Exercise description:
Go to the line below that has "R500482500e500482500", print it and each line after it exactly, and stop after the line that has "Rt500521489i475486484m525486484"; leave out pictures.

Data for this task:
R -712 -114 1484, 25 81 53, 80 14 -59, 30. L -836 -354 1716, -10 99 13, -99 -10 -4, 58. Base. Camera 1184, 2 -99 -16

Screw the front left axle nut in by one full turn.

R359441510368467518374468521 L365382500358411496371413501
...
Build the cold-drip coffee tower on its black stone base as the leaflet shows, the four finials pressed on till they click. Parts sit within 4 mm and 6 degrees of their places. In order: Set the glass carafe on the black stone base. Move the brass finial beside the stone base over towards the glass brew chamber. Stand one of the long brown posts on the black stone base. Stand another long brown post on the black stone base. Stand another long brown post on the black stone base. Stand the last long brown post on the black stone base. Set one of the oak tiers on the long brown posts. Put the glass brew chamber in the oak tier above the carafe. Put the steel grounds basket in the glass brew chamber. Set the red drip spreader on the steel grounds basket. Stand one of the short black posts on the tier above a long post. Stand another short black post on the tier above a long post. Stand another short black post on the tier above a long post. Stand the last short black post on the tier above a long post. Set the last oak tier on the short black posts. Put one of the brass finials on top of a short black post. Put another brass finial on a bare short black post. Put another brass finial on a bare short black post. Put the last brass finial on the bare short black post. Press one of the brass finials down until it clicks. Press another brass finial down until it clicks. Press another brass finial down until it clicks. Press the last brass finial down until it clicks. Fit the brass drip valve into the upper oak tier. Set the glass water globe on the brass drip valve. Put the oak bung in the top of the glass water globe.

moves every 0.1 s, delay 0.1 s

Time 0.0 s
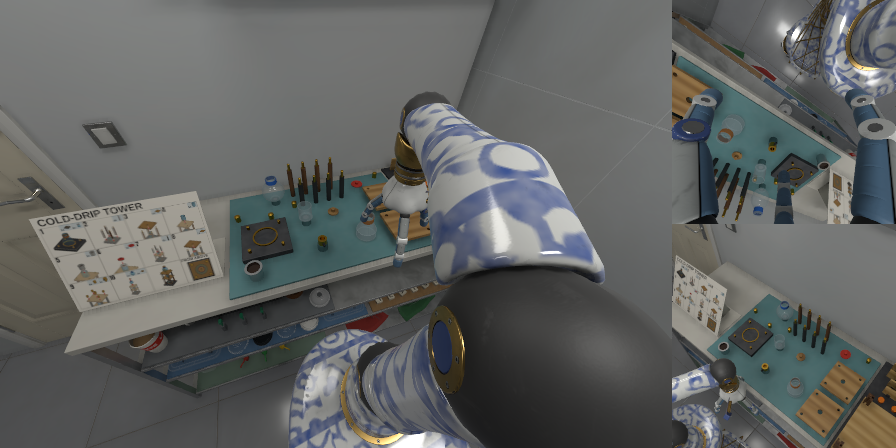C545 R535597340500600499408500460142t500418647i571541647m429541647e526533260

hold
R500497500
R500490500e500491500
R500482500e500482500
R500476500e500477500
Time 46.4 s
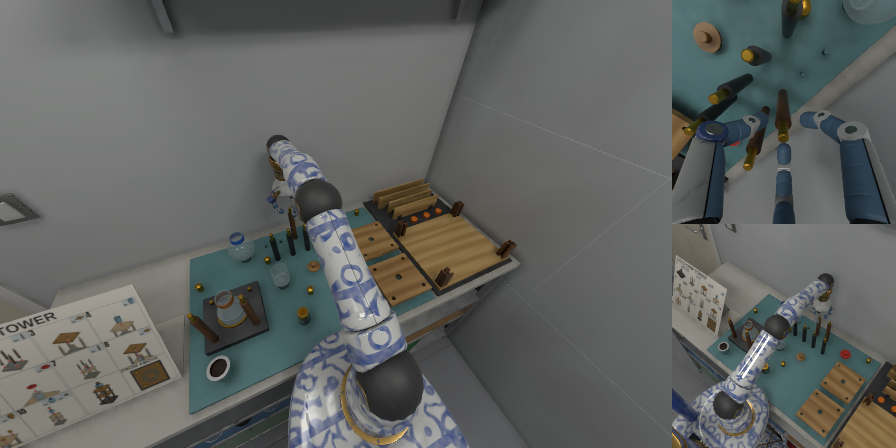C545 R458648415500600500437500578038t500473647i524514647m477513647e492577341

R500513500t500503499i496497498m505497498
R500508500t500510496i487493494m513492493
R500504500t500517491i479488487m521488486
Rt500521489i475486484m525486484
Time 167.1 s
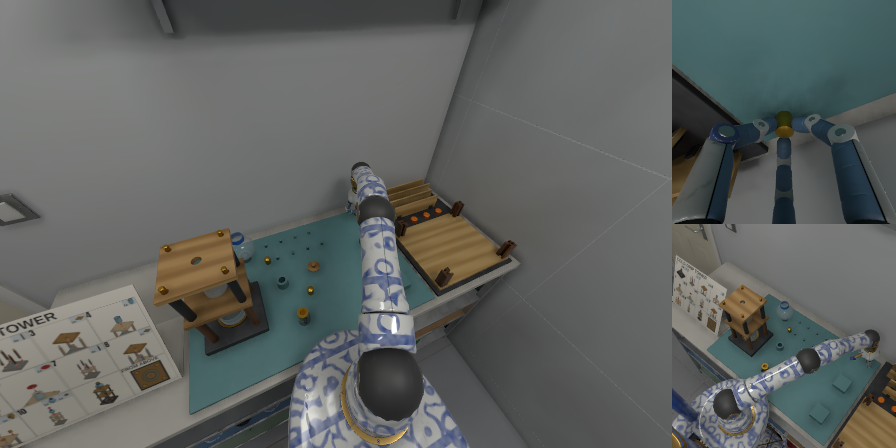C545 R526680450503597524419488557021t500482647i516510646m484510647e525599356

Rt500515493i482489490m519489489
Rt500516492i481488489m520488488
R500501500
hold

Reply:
R500482500e500482500
R500476500e500477500
Time 46.4 s
C545 R458648415500600500437500578038t500473647i524514647m477513647e492577341

R500513500t500503499i496497498m505497498
R500508500t500510496i487493494m513492493
R500504500t500517491i479488487m521488486
Rt500521489i475486484m525486484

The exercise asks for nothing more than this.